Don’t get me wrong: my impression of the guy was that we’d have some seriously different views on just about any medical or social issue… but the numbers and his argument was compelling.  More than that, it completed echoed my experience as a student: my peers don’t stay.  Heck, *I* am having trouble figuring out how we’re going to stay.  Even if Paul had gainful employment, the fact is that the research dollars to study health inequalities in our city don’t go to researchers in New Orleans.  If I want to stay involved in research here, it seems like I need to move to Chapel Hill or Ann Arbor or Boston or wherever in order to do it.  (I’ll save this rant for a later date.)

I think that we need a commitment to a new, state-of-the-art facility to attract new talent, house research programs, and rebuild health infrastructure in the city.

Dr. Hollier spoke ONLY of the LSU plans — NOT the combined VA plans.  In the LSU plan, only 33 homesites are impacted over an area that encompasses more empty parking lots than businesses or homes.  (The VA plan, as outlined in a wonderful advocacy website, impacts many more people and historical properities.)  He argued rationally that the Charity hospital building could not be retrofitted to the needs of the new center and any expansion did not include parking or other supportive infrastructure necessary for that sort of facility.  He suggested the renovation of Charity as apartments for residents.

Everything that I know about New Orleans and the way things work make me question people in power — question their motives, question their reasoning, wonder about what they haven’t considered.  (In contrast, it also has shown me that New Orleanians are some of the most change-resistant people on the planet… but possibly for good reason.)  Yet, I am compelled to WANT this new center.  I WANT a place where I can collaborate and build and learn and serve.  I’m EXCITED about the possibility of this center… it makes me want to be here, stay here, work here.

Those first couple of blocks closest to I-10?  The ones that are predominantly occupied by empty parking lots?  I can’t think of a better use than to build a new science center.

But.  The rest?  Well.  I’m uncertain about this.  Because I feel that Dr. Hollier would drive through a community like lower Mid-City and not see a community worth saving.  He wouldn’t necessarily see a pattern of New Orleans rolling over yet another predominantly African-American community for the sake of progress.  Or, maybe he would — maybe he would but he would argue it was necessary for the common good.  And sometimes?  Sometimes I believe in the common good, even if it stomps all over individual rights.  Early public health efforts involved holding people down for immunizations against their will… and that is WHY we were able to control disease.  Sometimes common good is a good answer.
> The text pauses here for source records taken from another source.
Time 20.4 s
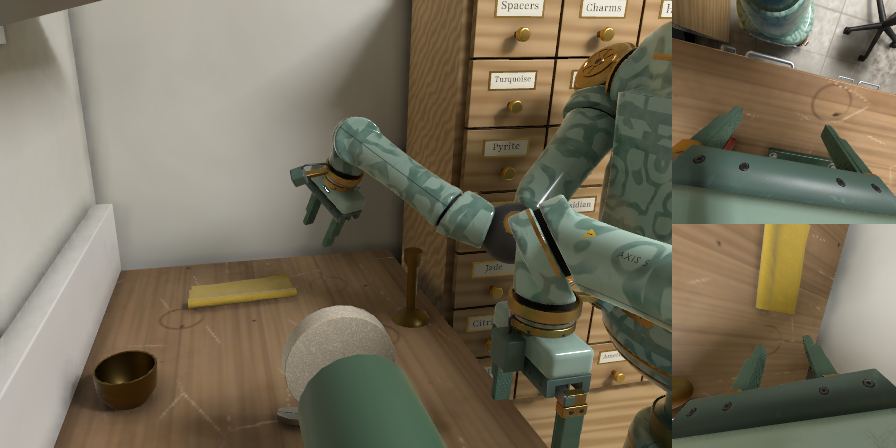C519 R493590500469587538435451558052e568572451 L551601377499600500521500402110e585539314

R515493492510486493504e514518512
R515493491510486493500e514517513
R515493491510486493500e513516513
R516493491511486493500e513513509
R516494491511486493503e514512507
BUT!  Common good should come out of insight and input from the community.  That’s what it’s all about. I’m not convinced that LSU are taking alternative plans seriously.  I don’t understand why the RMJM Hillier plan isn’t feasible and while I am not convinced it is the right place to go, I do think it signals to LSU that it needs to look for compromise.

And I’m worried that this will be locked in years of debate and at the end, the people of New Orleans will continue to suffer for lack of a comprehensive medical center and a generation of medical talent will slip through our fingers.

There is no easy answer here.  And I’m sort of all knotted up inside over it because it involves my field (public health) and my passion (community-level advocating/organizing) — with one tromping on the other in the name of common good.

Got anything good for this one, Louisiana Rebuilds Minute?  What website of yours solves this??

(If anyone still reading has thoughts, comments, insight, or ideas… I’d love to hear them.)